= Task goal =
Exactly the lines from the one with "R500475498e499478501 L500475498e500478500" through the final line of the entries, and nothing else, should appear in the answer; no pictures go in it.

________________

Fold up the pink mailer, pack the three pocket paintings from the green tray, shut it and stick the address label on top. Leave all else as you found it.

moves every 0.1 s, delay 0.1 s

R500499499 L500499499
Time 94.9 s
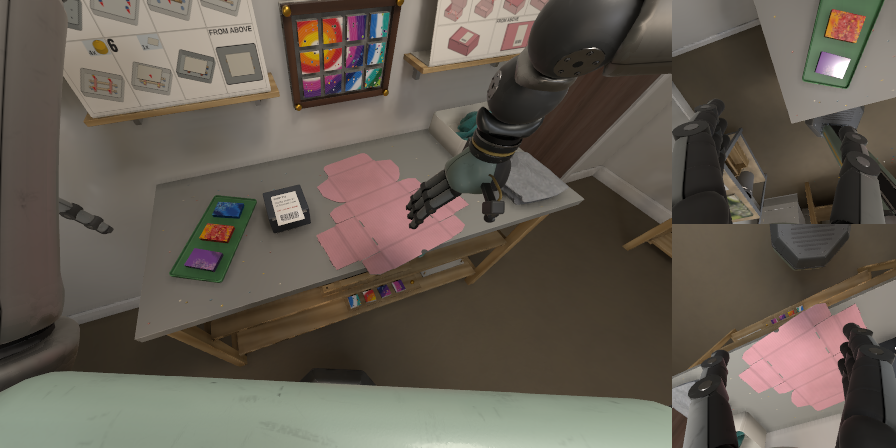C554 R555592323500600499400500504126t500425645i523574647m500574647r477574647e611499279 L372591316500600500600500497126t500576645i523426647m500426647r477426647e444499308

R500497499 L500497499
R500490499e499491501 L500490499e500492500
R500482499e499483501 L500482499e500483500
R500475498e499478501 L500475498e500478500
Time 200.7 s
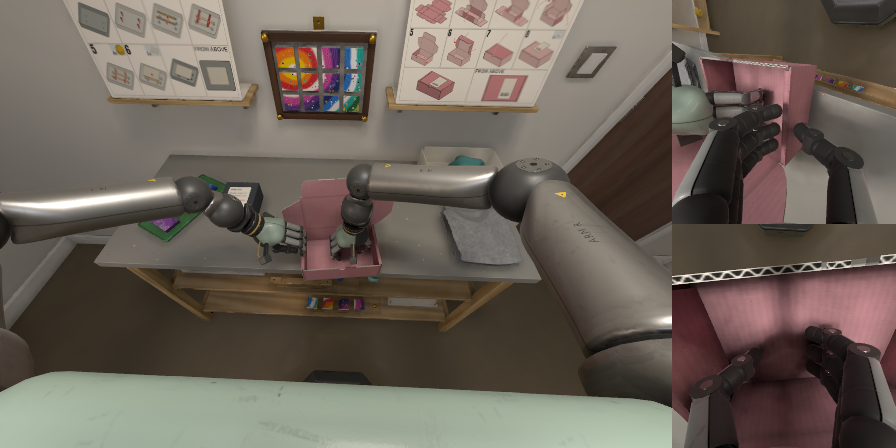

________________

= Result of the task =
R500475498e499478501 L500475498e500478500
Time 200.7 s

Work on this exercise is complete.